Now use GSEAPY to perform GSEA

gs_name = 'hallmarks'
gsea_res = pySCN.gsea_on_deg(deg_res['geneTab_dict'], gs_name, genesets = hallmarks, permutation_num = p_num)
2023-12-18 15:33:10,959 [WARNING] Duplicated values found in preranked stats: 49.47% of genes
The order of those genes will be arbitrary, which may produce unexpected results.
2023-12-18 15:33:13,042 [WARNING] Duplicated values found in preranked stats: 38.84% of genes
The order of those genes will be arbitrary, which may produce unexpected results.
2023-12-18 15:33:15,062 [WARNING] Duplicated values found in preranked stats: 41.40% of genes
The order of those genes will be arbitrary, which may produce unexpected results.
2023-12-18 15:33:17,663 [WARNING] Duplicated values found in preranked stats: 60.66% of genes
The order of those genes will be arbitrary, which may produce unexpected results.

Now gather and visualize the results as a heatmap. Only significant enrichments will be colored. Gene sets that are significantly enriched in Standard will be colored red, those that are enriched in XEG will be colored blue. This coloring is determined by the order of the groups as defined above in comp_grps.

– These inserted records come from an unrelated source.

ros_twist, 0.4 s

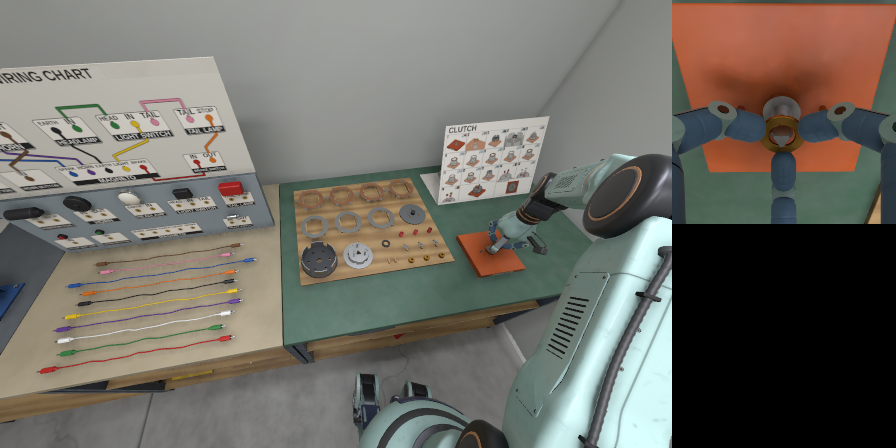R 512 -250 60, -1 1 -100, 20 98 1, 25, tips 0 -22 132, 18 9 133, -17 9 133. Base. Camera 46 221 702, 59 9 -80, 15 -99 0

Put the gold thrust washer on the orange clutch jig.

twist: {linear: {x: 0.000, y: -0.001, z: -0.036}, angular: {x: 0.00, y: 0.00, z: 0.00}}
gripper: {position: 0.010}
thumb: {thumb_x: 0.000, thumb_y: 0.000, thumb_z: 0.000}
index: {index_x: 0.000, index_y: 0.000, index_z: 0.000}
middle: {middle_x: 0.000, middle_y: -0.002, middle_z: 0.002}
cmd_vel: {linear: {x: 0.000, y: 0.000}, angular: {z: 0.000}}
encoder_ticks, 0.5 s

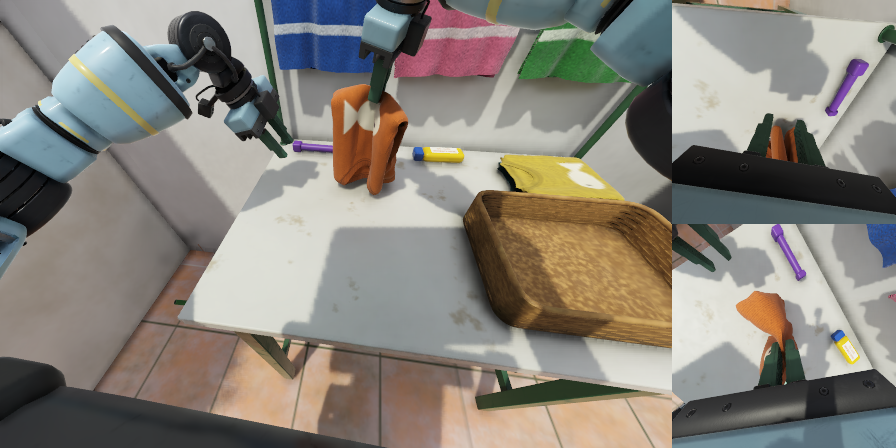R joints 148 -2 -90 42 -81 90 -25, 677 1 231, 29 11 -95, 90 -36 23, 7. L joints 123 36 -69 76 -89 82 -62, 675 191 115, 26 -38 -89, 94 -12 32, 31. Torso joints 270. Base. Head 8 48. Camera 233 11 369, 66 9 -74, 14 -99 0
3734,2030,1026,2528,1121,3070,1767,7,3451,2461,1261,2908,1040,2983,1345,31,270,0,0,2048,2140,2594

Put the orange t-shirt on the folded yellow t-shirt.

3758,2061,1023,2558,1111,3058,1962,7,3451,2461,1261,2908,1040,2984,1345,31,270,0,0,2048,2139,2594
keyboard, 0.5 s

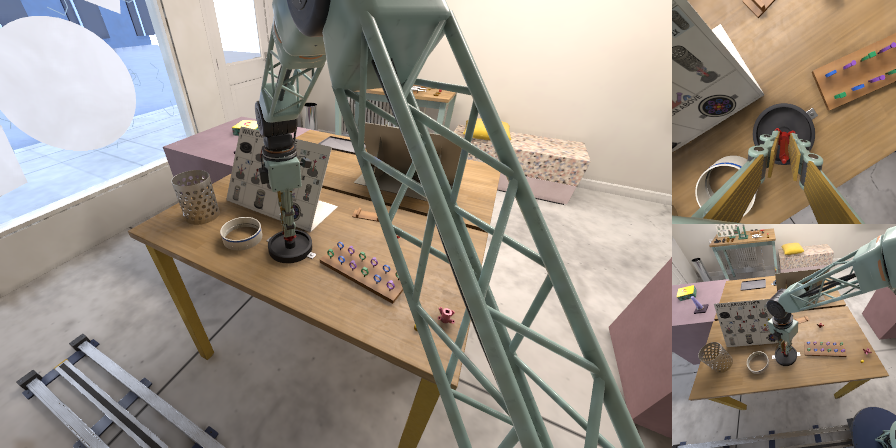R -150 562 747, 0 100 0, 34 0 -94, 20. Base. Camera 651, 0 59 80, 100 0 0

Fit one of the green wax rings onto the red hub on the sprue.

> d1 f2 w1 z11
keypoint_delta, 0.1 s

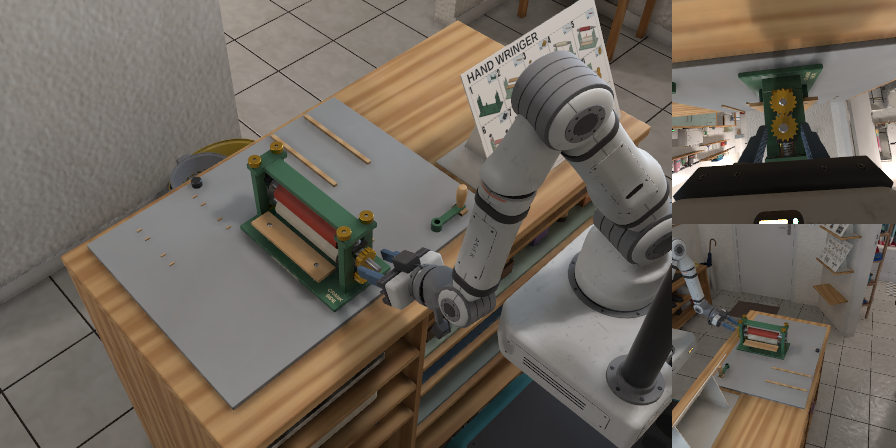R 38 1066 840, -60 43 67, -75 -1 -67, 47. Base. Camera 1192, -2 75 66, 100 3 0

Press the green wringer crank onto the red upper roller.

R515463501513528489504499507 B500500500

x = pySCN.collect_gsea_results_from_dict(gsea_res, fdr_thresh)
plt.rcParams['figure.constrained_layout.use'] = False
pySCN.heatmap_gsea(x, clean_signatures = True, clean_cells=True)
../_images/790b775e7c6fb03f79112e04e1c0f45c95e657b8784ec7204347d12455d6513f.png

Now look at Signaling pathway targets

gs_name = 'signaling_targets'
gsea_res = pySCN.gsea_on_deg(deg_res['geneTab_dict'], gs_name, genesets = signaling_targets, permutation_num = p_num)
x = pySCN.collect_gsea_results_from_dict(gsea_res, fdr_thresh)
plt.rcParams['figure.constrained_layout.use'] = False
pySCN.heatmap_gsea(x, clean_signatures = True, clean_cells=True)
2023-12-18 15:36:04,899 [WARNING] Duplicated values found in preranked stats: 49.47% of genes
The order of those genes will be arbitrary, which may produce unexpected results.
2023-12-18 15:36:06,255 [WARNING] Duplicated values found in preranked stats: 38.84% of genes
The order of those genes will be arbitrary, which may produce unexpected results.
2023-12-18 15:36:07,602 [WARNING] Duplicated values found in preranked stats: 41.40% of genes
The order of those genes will be arbitrary, which may produce unexpected results.
2023-12-18 15:36:08,945 [WARNING] Duplicated values found in preranked stats: 60.66% of genes
The order of those genes will be arbitrary, which may produce unexpected results.
../_images/a517ae73634a302aec6db87e584178c1e0f2c3e4a25095d17668f3209401954d.png

Note that the HH enrichment is consistent with higher levels of ventralization in gastruloids that were discussed in Bérenger-Currias et al 2022.

There is lots more to explore:

  • Are the classification results reproducible in the replicates?

  • For any given cell type, what pathways (if any) distinguish the ‘Singular’ cells across conditions?

  • And what disintguishes the ‘Singular’ engineered cells from the ‘Singluar’ embryo cells?

  • What is the nature of the ‘None’ cells in the embryo?

  • Are the commonalities across the ‘None’ cells in terms of gene signatures or QC metrics?